Collection of tutorials and examples on OpenMP offloading of data and computations on Nvidia GPUs using the Nvidia HPC SDK
Here you will find a set of minimal working examples (MWEs) that were useful to me whilst figuring out how to use OpenMP offloading of data and computations to an Nvidia GPU. For now it only containes three MWEs:
- Basic use of a DGEMM using cuBLAS
- Matrix inversion using cuSOLVER
- Matrix determinant using cuSOLVER
All the MWEs are independent and have their own build script. Only the NVidia HPC SDK is required and initialised using the provided Environment Modules scripts in '$NVHPC/modulefiles/nvhpc'. You can download it here: https://developer.nvidia.com/nvidia-hpc-sdk-downloads
Other useful examples on how to initialize and use CUDA math libraries can be found here: https://github.com/NVIDIA/CUDALibrarySamples
To get started with OpenMP ofloading I was relying heavily on talks and tutorials I found on the web.
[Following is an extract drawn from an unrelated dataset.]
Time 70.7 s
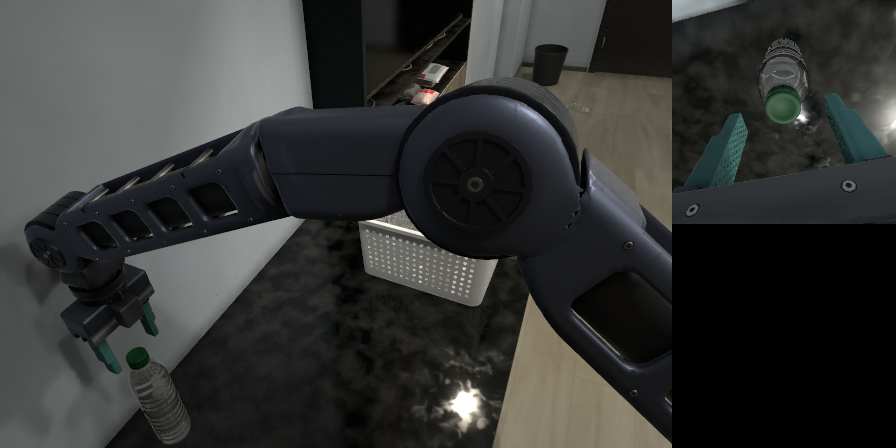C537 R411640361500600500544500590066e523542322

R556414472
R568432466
A few notables ones are
- A talk by Jeff Larkin and Tim Costa from NVIDIA on best practices for OpenMP on NVIDIA gpus: https://youtu.be/9w_2tj2uD4M
- NVidia HPC SDK Training, Jan 2022: https://www.youtube.com/playlist?list=PL20S5EeApOSulLcgvbluJB-gJjls7yCsk Session NR 6 & 7 are especially useful for getting to know and use NSight Systems & Compute to visuallize what is going on on your CPU and GPU in terms of data transfers and synchrinisation, and execution of kernels.
- Introduction to OpenMP Device Offload, Oak Ridge/NERSC , Sept 22-23, 2021: https://www.nersc.gov/users/training/events/openmp-device-offload-sept-2021/|
Introduction to NVIDIA Nsight Systems: https://www.youtube.com/watch?v=WA8C48FJi3c
Introduction to NVIDIA Nsight Compute: https://www.youtube.com/watch?v=nYSdsJE2zMs&t=1296s
I encourage everyone who is interested in developing code for GPUs to contribute useful documentation, tutorials, best practices and MWEs. In case of MWEs, please keep them as 'minimal' as possible! Only the essentials, no unnecessary boilerplate code.